We don’t know if the queen assented to this interview in advance. For a large part of her reign, the BBC had been dutifully deferential toward the monarchy. The corporation was still regarded almost as an accessory of the royal soap opera, always mounting exquisitely produced coverage of the annual ceremonials or special events, like the marriage of Harry and Meghan. Andrew set up the interview expecting it to turn out like one of those warm embraces, where he could appear the injured party.

But this was not his mother’s BBC. As Maitlis said afterwards in the Guardian, “This is a man—a prince—who did not come to repent. He came to earn back his right to tell the story his way.” He showed no remorse at all for Epstein’s many victims.
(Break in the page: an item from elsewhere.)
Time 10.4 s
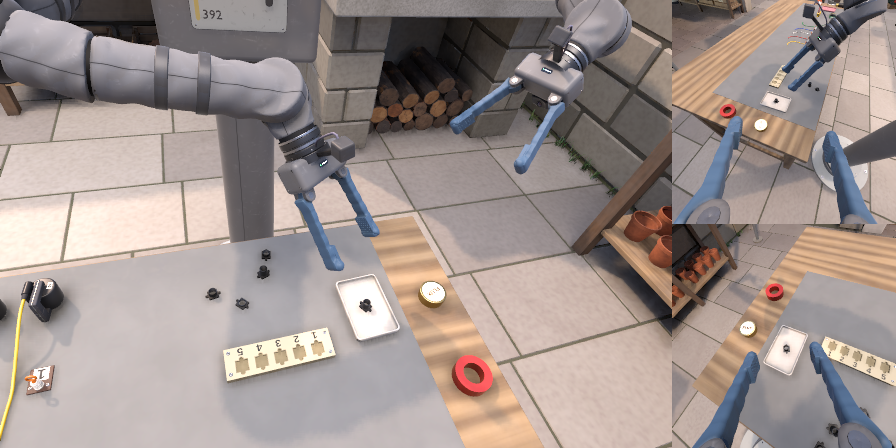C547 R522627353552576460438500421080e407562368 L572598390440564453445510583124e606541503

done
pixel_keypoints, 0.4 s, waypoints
Whatever the queen felt, Charles took the moment to have Andrew banished from making official public appearances. Even then, it didn’t do much to humble Andrew. And he didn’t seem rattled when Maxwell was finally tracked down and arrested in July 2020, even though that put his position in more jeopardy. And later, in the week before his father’s funeral, in April 2021, he was telling people—wrongly—that he expected to be able to resume public duties shortly. He pressed his mother to let him appear at the funeral in the uniform of an admiral of the fleet. She demurred, banning any military uniforms.

In this, the queen’s platinum jubilee year, marking at 70 years the longest ever reign of a monarch, her second son is a pariah, being rendered as far as it is possible within the system a non-person, and left, in the words of the official announcement to defend his case “as a private citizen.”

Has the queen finally accepted that Andrew is a creep? To her subjects, Elizabeth has always been above reproach. It is sad to see that, if she had a failing, it was the very human one of expecting more from a son than he was capable of giving.